I have opted to configure the two 6300 switches independently for the following reasons:
- We do not need multichassis lags
- Replacing a standalone switch is much easier then replacing a VSF Member (especially in Central)
- Upgrading VSF reboot's both members at the same time, and causes downtime. (I have seen some roadmap changing this in a future version, but upgrading both independently still seems easier)
The setup with two independent switches works well in normal circumstances. If I disconnect Cables from a server in 1 switch, all Mac addresses move instantly to the other switch and everything stays reachable. So far so good.
However when I reboot a switch the failover does not work. I see the MAC addresses of the server, and also the ARP entry pointing to the second switch, but still I can't ping servers that used to reside on Switch 1.
If I look at the bgp paths, I see that MAC and IP entries are present for both switches. So maybe the traffic is still sent to the old switch that is down. I can think of a couple of solutions but I'd like to hear some thoughts on this.

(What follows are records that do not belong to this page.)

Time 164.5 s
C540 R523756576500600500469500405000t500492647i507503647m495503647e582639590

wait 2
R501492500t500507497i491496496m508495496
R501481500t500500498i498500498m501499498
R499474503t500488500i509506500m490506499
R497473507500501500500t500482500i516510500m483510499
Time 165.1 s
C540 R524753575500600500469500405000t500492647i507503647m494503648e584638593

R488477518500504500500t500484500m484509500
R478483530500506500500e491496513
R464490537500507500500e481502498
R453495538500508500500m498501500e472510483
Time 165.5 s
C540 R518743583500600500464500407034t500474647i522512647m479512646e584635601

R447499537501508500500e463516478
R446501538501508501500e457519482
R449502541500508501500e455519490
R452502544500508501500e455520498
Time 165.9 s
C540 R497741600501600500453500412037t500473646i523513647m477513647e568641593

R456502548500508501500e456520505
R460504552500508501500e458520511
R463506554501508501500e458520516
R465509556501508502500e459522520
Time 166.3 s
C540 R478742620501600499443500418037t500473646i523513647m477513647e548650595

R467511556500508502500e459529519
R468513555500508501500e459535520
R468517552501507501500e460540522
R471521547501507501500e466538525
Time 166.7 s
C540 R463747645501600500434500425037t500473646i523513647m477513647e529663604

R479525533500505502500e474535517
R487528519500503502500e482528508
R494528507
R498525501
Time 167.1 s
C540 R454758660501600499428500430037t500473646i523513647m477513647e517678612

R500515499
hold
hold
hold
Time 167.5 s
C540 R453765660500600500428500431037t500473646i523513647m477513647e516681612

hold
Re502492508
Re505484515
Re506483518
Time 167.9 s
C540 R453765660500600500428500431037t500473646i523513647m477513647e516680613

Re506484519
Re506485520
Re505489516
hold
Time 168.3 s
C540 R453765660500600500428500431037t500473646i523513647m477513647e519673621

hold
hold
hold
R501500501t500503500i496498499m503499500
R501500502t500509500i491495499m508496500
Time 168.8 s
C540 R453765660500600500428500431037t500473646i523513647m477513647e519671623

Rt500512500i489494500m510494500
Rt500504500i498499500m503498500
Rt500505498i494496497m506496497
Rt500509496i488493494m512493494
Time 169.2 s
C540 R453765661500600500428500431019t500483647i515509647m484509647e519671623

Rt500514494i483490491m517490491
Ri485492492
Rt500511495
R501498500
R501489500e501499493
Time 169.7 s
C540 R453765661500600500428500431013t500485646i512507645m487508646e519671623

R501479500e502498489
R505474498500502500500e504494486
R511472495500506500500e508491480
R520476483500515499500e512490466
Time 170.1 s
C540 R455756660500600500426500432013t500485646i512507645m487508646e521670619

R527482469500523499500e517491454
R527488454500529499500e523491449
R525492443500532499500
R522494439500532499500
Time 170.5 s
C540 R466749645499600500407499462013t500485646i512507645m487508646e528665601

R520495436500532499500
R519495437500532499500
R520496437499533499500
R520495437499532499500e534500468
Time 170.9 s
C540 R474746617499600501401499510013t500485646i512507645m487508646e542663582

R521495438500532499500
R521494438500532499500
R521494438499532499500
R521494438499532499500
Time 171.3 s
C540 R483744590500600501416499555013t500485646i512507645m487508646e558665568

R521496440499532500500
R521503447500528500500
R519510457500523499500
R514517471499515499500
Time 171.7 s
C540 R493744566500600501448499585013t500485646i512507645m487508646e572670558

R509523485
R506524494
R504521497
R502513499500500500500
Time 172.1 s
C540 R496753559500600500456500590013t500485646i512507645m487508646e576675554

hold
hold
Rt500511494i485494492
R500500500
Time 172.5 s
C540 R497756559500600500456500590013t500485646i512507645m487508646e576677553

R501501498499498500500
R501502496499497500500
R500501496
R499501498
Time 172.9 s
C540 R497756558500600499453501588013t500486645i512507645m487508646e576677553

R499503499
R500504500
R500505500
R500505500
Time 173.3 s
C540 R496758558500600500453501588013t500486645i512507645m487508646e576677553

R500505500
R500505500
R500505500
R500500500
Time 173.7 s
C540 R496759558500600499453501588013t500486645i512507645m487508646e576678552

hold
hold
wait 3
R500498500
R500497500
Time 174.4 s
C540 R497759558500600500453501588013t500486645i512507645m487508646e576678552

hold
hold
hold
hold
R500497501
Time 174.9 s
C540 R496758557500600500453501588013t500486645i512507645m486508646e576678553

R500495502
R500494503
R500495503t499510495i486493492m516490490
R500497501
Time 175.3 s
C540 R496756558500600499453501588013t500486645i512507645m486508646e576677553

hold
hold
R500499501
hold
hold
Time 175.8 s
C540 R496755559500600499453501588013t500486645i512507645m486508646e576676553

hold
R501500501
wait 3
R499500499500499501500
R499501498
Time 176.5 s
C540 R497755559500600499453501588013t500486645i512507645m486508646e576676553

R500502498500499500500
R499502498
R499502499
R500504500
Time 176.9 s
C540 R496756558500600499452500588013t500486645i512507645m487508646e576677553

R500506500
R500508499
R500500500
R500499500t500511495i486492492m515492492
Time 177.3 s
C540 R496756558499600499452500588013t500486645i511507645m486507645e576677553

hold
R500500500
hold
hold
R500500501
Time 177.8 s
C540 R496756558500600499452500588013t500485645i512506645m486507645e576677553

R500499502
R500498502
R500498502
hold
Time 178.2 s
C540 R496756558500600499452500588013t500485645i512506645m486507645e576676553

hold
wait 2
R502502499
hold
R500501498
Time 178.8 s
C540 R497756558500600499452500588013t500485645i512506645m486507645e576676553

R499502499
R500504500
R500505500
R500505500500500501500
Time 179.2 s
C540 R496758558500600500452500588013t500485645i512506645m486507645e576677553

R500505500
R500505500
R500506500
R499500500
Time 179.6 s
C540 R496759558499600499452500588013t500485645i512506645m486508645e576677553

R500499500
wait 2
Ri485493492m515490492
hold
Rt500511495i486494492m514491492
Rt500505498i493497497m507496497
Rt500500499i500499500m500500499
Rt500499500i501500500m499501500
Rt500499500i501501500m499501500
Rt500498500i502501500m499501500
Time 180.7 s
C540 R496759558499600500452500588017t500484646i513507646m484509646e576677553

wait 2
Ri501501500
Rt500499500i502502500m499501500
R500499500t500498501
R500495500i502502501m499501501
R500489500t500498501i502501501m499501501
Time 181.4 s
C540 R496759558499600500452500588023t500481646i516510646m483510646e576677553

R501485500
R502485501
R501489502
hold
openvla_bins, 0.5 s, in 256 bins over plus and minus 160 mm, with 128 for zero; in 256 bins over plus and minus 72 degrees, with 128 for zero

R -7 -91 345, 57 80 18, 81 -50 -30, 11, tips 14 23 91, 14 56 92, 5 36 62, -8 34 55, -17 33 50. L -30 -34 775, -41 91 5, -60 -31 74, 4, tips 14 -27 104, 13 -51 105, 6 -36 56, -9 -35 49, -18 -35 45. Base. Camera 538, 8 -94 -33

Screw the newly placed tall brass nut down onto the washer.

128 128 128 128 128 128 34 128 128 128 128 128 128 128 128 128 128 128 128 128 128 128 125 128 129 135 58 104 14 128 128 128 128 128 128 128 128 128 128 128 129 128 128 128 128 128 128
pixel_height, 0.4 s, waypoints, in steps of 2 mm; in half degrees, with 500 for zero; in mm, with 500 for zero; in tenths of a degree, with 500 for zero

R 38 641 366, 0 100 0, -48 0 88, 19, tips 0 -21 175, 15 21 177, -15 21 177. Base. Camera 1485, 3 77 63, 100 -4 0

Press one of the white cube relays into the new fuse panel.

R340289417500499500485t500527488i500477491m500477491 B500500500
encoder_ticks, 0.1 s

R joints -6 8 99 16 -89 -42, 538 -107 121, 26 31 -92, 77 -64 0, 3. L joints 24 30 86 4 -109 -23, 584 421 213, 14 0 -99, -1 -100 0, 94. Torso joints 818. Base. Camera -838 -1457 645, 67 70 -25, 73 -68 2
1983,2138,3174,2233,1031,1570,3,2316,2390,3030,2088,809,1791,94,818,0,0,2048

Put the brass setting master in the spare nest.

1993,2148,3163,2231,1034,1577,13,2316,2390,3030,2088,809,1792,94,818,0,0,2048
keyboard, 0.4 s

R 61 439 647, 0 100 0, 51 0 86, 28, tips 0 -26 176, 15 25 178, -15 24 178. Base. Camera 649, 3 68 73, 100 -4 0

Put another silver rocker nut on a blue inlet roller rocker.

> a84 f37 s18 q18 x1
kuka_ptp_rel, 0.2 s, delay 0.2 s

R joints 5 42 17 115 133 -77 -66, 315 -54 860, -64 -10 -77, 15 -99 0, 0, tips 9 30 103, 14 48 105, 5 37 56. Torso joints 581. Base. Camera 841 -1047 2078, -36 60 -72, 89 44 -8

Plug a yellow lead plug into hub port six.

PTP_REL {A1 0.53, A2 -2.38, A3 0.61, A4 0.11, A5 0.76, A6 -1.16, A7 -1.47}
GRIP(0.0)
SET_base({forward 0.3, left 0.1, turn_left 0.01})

- Make them into a VSF stack and accept the hassle that comes with that.
- Use neighbor x.x.x.x fall-over bfd. Without bfd it would not work because the switches have a default route in the underlay. (Maybe I could get rid of those though)
What would be the cleanest solution for this according to you guys? Or is there another approach that I could take here?
------------------------------
Jelmer Hartman
------------------------------